Mouhanna Abu Ghanimeh, MD, Lydia Baltarowich, MD, Joseph Miller, MD, Adarsh Varma, MD, Kimberly Brown, MD
Henry Ford Health System, Detroit, MI
Introduction: Acetaminophen (N-acetyl-p-aminophenol; APAP) toxicity is a major cause of acute liver injury in USA. Several risk factors could increase the risk and severity of APAP-induced acute liver injury/failure (APAP-ALI/ALF), including malnutrition, chronic hepatitis C, alcoholism, hepatic cytochrome P450-inducing medications, and pre-existing liver disease. Whether metabolic syndrome affects the risk or the severity of APAP-ALI/ALF has not been definitively confirmed. Clinical and animal studies show conflicting results. We aim to assess the effect of pre-existing metabolic syndrome on the natural history of APAP-ALI/ALF, including morbidity and mortality
Methods: This was a retrospective study performed at a tertiary care liver transplant center. A collective database of all patients with APAP-ALI/ALF from 2001-2012 was reviewed. Primary outcomes were 28-day mortality and the need for liver transplantation. Secondary outcomes were the degree of liver injury and elevation of biochemical markers
Results: A total of 327 patients were evaluated with APAP-ALI/ALF. A subset of
219 patients who had a recorded BMI in the medical record were included for analysis. There were 151 females and 68 males, with a mean age of 39.1 years old. Benzodiazepine or opioid co-ingestion occurred in 116 patients. A total of 60 patients were obese (BMI > 30 Kg/m2) with a mean BMI of 38.3 Kg/m2, and 21 were morbidly obese (BMI > 40 Kg/m2). 58 patients died (24 obese and 34 non-obese). Liver transplantation was performed in 4 out of the 7 patients who were listed. There was a statistically significant association between obesity and the 28-day mortality, OR 2.451 (95% CI 1.291-4.651) and p 0.005. No significant association was found between obesity and either listing for liver transplantation or liver transplantation (p 0.351 and 0.916 respectively). Maximum total bilirubin and INR were slightly higher in obese patients; however, this was not statistically significant (p 0.08 and 0.823, respectively). Pearson correlation showed a weak association between rising BMI and a higher maximum total bilirubin and INR, but this was not statistically significant (r 0.08, p 0.201 for total bilirubin and r 0.07, p 0.307 for INR)
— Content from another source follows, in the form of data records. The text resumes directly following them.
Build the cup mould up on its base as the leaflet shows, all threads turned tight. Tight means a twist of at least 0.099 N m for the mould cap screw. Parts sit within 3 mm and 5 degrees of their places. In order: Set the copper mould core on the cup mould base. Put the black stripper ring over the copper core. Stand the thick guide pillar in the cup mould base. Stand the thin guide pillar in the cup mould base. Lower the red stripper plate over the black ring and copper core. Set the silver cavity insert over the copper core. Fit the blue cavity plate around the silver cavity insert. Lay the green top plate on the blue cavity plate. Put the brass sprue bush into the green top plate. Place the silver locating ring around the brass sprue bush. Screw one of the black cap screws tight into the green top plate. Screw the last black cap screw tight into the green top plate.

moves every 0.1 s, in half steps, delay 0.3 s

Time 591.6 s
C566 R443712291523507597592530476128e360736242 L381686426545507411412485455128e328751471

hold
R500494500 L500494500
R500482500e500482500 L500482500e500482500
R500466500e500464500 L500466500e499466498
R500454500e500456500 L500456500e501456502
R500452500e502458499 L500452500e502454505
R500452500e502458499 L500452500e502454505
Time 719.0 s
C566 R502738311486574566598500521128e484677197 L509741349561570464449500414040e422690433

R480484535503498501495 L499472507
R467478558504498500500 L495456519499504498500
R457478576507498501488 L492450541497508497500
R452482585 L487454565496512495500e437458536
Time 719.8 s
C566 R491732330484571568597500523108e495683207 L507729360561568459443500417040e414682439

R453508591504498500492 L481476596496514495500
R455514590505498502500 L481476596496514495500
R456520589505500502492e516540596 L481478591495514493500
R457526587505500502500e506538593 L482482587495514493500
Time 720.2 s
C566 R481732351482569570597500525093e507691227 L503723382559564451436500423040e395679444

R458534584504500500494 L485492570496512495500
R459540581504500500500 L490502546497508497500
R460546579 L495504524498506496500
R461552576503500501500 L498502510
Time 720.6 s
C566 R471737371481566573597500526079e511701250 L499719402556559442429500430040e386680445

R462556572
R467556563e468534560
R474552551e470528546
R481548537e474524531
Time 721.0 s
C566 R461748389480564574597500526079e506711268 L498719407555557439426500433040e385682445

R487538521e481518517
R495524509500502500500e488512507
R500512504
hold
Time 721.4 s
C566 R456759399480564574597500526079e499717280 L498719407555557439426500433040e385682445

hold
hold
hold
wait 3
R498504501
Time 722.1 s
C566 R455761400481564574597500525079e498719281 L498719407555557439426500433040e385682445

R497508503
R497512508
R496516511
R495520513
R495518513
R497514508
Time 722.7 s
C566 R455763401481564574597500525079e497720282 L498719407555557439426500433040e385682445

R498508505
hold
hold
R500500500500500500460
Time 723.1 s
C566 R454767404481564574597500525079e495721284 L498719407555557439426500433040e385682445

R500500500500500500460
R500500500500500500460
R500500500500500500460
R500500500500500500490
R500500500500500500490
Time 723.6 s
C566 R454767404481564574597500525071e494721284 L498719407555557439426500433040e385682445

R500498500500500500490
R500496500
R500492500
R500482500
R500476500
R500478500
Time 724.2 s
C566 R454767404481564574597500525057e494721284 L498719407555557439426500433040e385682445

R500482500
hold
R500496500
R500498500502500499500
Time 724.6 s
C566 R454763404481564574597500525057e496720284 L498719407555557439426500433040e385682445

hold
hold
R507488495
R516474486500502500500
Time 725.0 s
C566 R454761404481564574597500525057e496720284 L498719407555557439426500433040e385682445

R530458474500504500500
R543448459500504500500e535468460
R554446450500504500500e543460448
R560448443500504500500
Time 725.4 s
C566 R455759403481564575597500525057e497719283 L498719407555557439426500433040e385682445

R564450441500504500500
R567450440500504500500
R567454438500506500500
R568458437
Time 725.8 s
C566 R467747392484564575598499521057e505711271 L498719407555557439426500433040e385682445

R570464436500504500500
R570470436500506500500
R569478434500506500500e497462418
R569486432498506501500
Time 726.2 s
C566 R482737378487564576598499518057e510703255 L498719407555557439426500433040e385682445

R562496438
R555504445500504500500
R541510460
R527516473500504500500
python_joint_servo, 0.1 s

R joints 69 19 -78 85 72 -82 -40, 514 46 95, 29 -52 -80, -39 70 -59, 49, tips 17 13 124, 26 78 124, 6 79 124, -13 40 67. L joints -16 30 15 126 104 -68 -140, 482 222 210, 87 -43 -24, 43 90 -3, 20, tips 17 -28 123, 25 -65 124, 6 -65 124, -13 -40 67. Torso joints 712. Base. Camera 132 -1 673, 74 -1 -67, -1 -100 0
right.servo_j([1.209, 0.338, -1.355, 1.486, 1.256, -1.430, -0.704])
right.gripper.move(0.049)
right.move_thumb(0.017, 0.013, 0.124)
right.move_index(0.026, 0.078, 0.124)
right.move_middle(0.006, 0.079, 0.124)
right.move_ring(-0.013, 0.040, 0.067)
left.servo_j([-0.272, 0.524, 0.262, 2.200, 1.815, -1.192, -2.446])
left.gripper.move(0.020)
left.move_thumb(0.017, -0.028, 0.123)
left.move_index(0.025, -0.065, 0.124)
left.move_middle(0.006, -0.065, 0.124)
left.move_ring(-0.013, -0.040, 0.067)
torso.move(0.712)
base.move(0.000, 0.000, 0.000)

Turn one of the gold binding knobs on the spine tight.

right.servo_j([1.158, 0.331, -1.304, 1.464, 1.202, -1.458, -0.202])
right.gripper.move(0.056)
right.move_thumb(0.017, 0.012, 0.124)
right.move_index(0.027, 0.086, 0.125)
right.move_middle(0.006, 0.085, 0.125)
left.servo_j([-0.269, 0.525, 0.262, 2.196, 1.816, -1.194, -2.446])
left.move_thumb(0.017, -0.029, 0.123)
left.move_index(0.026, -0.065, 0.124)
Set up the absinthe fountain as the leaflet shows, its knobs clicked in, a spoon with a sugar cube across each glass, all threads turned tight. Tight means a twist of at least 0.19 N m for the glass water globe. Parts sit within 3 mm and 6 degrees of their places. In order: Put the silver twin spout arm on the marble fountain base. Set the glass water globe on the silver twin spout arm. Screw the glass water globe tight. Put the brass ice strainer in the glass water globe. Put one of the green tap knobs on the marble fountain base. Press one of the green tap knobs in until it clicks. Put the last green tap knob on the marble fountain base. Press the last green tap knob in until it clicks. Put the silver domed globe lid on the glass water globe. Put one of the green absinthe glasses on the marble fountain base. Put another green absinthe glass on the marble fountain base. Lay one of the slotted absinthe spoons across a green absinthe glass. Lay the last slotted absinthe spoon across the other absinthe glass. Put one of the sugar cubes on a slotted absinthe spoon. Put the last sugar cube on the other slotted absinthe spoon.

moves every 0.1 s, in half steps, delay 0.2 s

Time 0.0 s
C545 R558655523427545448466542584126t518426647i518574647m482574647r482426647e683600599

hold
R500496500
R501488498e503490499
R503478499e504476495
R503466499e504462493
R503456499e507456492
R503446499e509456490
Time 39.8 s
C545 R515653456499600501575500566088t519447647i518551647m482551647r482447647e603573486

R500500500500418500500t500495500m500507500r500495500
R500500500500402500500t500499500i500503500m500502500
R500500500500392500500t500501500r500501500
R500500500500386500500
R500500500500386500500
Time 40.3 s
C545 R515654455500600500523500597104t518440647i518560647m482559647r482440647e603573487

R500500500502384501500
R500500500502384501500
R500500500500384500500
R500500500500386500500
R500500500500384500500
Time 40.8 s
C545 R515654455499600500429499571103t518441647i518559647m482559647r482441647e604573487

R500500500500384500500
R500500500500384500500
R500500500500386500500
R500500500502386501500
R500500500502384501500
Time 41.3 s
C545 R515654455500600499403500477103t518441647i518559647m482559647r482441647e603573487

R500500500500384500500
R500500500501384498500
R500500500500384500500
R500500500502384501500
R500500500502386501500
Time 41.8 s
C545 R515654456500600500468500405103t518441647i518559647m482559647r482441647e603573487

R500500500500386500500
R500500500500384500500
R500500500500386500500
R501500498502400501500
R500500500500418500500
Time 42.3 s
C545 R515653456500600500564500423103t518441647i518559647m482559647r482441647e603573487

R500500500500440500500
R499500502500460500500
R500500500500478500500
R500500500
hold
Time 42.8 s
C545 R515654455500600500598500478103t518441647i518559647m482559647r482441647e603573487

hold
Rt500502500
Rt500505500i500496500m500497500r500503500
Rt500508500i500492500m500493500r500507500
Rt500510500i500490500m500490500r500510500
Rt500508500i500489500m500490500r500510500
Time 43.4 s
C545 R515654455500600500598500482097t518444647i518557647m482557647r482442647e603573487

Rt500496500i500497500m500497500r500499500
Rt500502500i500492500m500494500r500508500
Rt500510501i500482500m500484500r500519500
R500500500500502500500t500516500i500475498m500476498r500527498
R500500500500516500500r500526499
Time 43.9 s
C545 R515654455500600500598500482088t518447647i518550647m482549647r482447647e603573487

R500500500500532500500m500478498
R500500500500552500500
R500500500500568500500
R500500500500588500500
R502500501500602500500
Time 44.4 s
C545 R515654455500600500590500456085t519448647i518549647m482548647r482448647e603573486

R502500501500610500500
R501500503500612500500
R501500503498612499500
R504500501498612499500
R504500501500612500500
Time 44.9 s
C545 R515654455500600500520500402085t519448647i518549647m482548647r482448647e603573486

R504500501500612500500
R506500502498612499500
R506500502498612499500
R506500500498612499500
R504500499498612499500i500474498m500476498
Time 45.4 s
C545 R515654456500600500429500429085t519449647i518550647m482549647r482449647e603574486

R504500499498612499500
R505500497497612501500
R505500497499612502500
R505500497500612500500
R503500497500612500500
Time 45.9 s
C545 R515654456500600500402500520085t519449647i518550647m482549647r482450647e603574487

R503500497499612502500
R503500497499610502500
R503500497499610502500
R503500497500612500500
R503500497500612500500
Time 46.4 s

Discussion: Our study demonstrates that obesity is associated with a higher mortality in patients with APAP-ALI/ALF. Preexisting hepatocyte lipid accumulation, CYP2E1 induction, reduced hepatic glutathione stores as well as mitochondrial dysfunction have been proposed as risk factors that may be contributing
Citation: Mouhanna Abu Ghanimeh, MD, Lydia Baltarowich, MD, Joseph Miller, MD, Adarsh Varma, MD, Kimberly Brown, MD. P2477 - THE EFFECT OF METABOLIC SYNDROME ON ACETAMINOPHEN-INDUCED ACUTE LIVER INJURY/FAILURE - MORBIDITY AND MORTALITY: A SINGLE LIVER TRANSPLANT CENTER EXPERIENCE. Program No. P2477. ACG 2019 Annual Scientific Meeting Abstracts. San Antonio, Texas: American College of Gastroenterology.